Now you can proceed to load your model in wavy. Start python and type:
>>> from wavy.model_module import model_class as mc
>>> nID = 'era5Moz' # default
>>> varalias = 'Hs' # default
>>> sd = "2024-10-17 07"
>>> mco = mc(nID=nID,sd=sd).populate() # one time slice
Whenever the keyword “leadtime” is None, a best estimate is assumed and retrieved. In this case you are using reanalysis data, meaning that there is no leadtime to take into account. The output will be something like:
>>> mco.
mco.cfg mco.filter mco.meta mco.quick_anim( mco.stdvarname
mco.coords mco.get_item_child( mco.model mco.quicklook( mco.units
mco.crop_to_period( mco.get_item_parent( mco.nID mco.reader( mco.varalias
mco.distlim mco.leadtime mco.pathlst mco.region mco.varname
mco.ed mco.list_input_files( mco.populate( mco.sd mco.vars
>>> mco.vars
Dimensions: (time: 1, lats: 43, lons: 41)
Coordinates:
* lons (lons) float64 328B 30.0 30.5 31.0 31.5 ... 48.5 49.0 49.5 50.0
* lats (lats) float64 344B -9.0 -9.5 -10.0 -10.5 ... -29.0 -29.5 -30.0
number int64 8B ...
* time (time) datetime64[ns] 8B 2024-10-16T23:00:00
expver <U4 16B ...
Data variables:
Hs (time, lats, lons) float32 7kB nan nan nan ... 5.322 5.505 5.725
Attributes:
GRIB_centre: ecmf
GRIB_centreDescription: European Centre for Medium-Range Weather Forecasts
GRIB_subCentre: 0
Conventions: CF-1.7
institution: European Centre for Medium-Range Weather Forecasts
history: 2024-10-30T14:48 GRIB to CDM+CF via cfgrib-0.9.1...
For the model_class objects a quicklook function exists to depict a certain time step of what you loaded:
>>> mco.quicklook(m=True) # for a map
>>> mco.quicklook(a=True) # for a map
6. Collocating model and observations
One main focus of wavy is to ease the collocation of observations and numerical wave models for the purpose of model validation. If you have available the necessary satellite data and model data you can proceed with collocation:
Collocation of satellite and wave model
>>> from wavy.satellite_module import satellite_class as sc
>>> from wavy.collocation_module import collocation_class as cc
>>> # retrieve the satellite data for the region
>>> nID = "cmems_L3_NRT"
>>> name = "s3a"
>>> sd = "2024-10-17 07"
>>> ed = "2024-10-17 09"
>>> sco = sc(sd=sd, nID=nID, name=name, ed=ed, region='Moz').populate()
>>> # collocate the model
>>> model = 'era5Moz'
>>> cco = cc(oco=sco, model=model, leadtime='best', distlim=6, twin=180)

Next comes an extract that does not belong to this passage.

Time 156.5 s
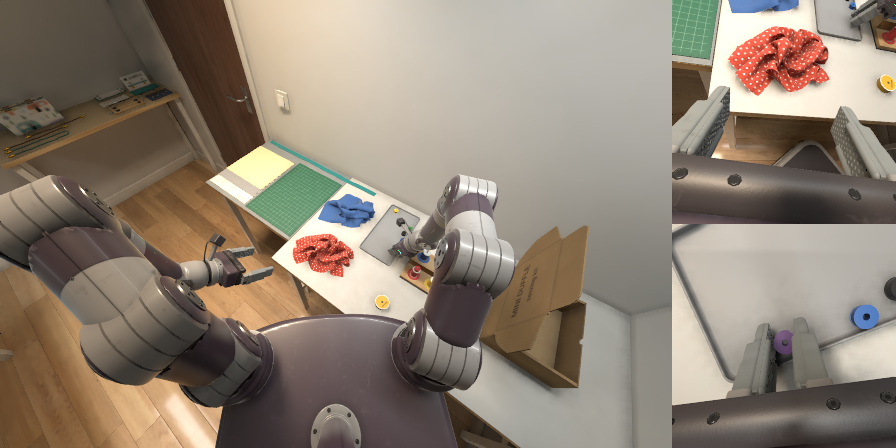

distlim is the distance limit for collocation in km and date_incr is the time step increase in hours. One can also add a keyword for the collocation time window. The default is +-30min which is equivalent to adding twin=30. In this case ERA only had 6h time steps which makes it a bit more unlikely that satellite crossings and model time steps coincide. Increasing twin helps, however, it means we assume quasi-stationarity for this time period.
Using the quicklook function again (cco.quicklook(a=True)) will enable three plots this time, a time series plot (ts=True), a map plot (m=True), and a scatter plot (sc=True)
cco.quicklook(a=True)
7. Validate the collocated time series
Having collocated a quick validation can be performed using the validationmod. validation_specs.yaml can be adjusted.
>>> val_dict = cco.validate_collocated_values()
# ---
Validation stats
# ---
Correlation Coefficient: 0.60
Mean Absolute Difference: 0.54
Root Mean Squared Difference: 0.63
Normalized Root Mean Squared Difference: 0.20
Debiased Root Mean Squared Difference: 0.59
Bias: -0.22
Normalized Bias: -0.07
Scatter Index: 18.82
Model Activity Ratio: 1.31
Mean of Model: 2.91
Mean of Observations: 3.13
Number of Collocated Values: 6
The entire validation dictionary will then be in val_dict.